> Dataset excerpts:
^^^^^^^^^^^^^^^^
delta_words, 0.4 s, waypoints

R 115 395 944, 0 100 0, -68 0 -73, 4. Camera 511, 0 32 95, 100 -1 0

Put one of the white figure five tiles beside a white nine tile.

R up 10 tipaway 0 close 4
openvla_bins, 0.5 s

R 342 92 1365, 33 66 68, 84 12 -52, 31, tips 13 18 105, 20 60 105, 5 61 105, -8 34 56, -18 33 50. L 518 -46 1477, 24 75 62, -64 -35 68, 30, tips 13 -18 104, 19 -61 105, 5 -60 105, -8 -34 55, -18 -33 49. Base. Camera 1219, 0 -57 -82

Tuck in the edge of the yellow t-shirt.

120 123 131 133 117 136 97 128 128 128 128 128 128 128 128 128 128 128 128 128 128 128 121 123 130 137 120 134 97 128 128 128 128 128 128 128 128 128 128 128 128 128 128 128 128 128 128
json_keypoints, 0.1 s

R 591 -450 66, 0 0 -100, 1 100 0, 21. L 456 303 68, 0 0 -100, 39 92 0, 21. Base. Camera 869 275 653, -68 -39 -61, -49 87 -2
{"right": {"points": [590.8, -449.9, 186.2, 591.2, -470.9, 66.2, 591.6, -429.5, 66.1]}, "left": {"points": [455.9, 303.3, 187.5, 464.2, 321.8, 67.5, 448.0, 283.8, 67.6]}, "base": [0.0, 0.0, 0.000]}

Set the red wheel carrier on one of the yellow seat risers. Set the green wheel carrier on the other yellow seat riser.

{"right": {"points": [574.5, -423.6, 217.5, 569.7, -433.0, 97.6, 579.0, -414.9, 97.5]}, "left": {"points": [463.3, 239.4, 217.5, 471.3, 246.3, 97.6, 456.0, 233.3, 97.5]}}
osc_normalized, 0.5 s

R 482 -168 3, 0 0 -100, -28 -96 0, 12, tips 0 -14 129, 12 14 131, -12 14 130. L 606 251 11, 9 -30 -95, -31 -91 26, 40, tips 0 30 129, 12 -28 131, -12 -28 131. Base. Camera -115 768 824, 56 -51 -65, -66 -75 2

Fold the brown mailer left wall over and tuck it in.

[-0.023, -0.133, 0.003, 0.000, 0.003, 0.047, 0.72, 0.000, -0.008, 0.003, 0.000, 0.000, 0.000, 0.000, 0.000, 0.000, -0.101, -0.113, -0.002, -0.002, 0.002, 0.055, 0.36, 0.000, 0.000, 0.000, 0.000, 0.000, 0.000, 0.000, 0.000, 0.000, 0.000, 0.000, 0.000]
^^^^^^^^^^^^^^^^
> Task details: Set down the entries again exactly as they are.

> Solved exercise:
delta_words, 0.4 s, waypoints

R 115 395 944, 0 100 0, -68 0 -73, 4. Camera 511, 0 32 95, 100 -1 0

Put one of the white figure five tiles beside a white nine tile.

R up 10 tipaway 0 close 4
openvla_bins, 0.5 s

R 342 92 1365, 33 66 68, 84 12 -52, 31, tips 13 18 105, 20 60 105, 5 61 105, -8 34 56, -18 33 50. L 518 -46 1477, 24 75 62, -64 -35 68, 30, tips 13 -18 104, 19 -61 105, 5 -60 105, -8 -34 55, -18 -33 49. Base. Camera 1219, 0 -57 -82

Tuck in the edge of the yellow t-shirt.

120 123 131 133 117 136 97 128 128 128 128 128 128 128 128 128 128 128 128 128 128 128 121 123 130 137 120 134 97 128 128 128 128 128 128 128 128 128 128 128 128 128 128 128 128 128 128
json_keypoints, 0.1 s

R 591 -450 66, 0 0 -100, 1 100 0, 21. L 456 303 68, 0 0 -100, 39 92 0, 21. Base. Camera 869 275 653, -68 -39 -61, -49 87 -2
{"right": {"points": [590.8, -449.9, 186.2, 591.2, -470.9, 66.2, 591.6, -429.5, 66.1]}, "left": {"points": [455.9, 303.3, 187.5, 464.2, 321.8, 67.5, 448.0, 283.8, 67.6]}, "base": [0.0, 0.0, 0.000]}

Set the red wheel carrier on one of the yellow seat risers. Set the green wheel carrier on the other yellow seat riser.

{"right": {"points": [574.5, -423.6, 217.5, 569.7, -433.0, 97.6, 579.0, -414.9, 97.5]}, "left": {"points": [463.3, 239.4, 217.5, 471.3, 246.3, 97.6, 456.0, 233.3, 97.5]}}
osc_normalized, 0.5 s

R 482 -168 3, 0 0 -100, -28 -96 0, 12, tips 0 -14 129, 12 14 131, -12 14 130. L 606 251 11, 9 -30 -95, -31 -91 26, 40, tips 0 30 129, 12 -28 131, -12 -28 131. Base. Camera -115 768 824, 56 -51 -65, -66 -75 2

Fold the brown mailer left wall over and tuck it in.

[-0.023, -0.133, 0.003, 0.000, 0.003, 0.047, 0.72, 0.000, -0.008, 0.003, 0.000, 0.000, 0.000, 0.000, 0.000, 0.000, -0.101, -0.113, -0.002, -0.002, 0.002, 0.055, 0.36, 0.000, 0.000, 0.000, 0.000, 0.000, 0.000, 0.000, 0.000, 0.000, 0.000, 0.000, 0.000]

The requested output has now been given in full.